Science fiction is NOT a safe space
Two short novels and three stories by the author of Fat White Vampire Blues push the boundaries of taboo in science fiction. An English archeologist who yearns for the love of a young Jewish refuge sets out to convince a majority of the world's population that the Holocaust never happened - hoping to not only wipe it from the annals of history, but also from reality.
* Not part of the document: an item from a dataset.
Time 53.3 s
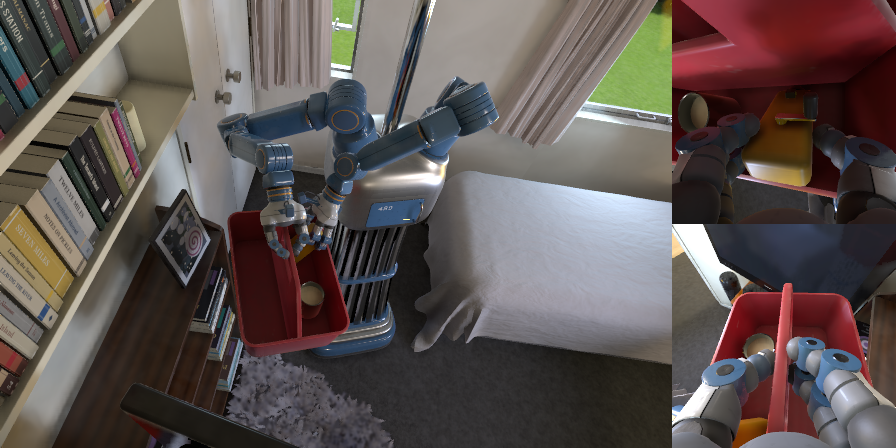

The Martian colony Bradbury sends an investigator to pursue a gay Uyghur murderer in a future Australian city where members of each ethnic and grievance group are invisible to all those who don't belong to their tribe. A far-future academic treatise describes a rediscovered Fusionist liturgical text that combines the writings of radical feminist Joanna Russ and female slavery fantasist John Norman. An aggressively therapeutic State of Florida lovingly wraps its bureaucratic tentacles around those it deems unenlightened. A born-again Christian cafeteria worker in a small Texas college town becomes the only friend of an insectoid alien come to evacuate humanity from a doomed Earth.
These stories leave no sacred cows unprodded.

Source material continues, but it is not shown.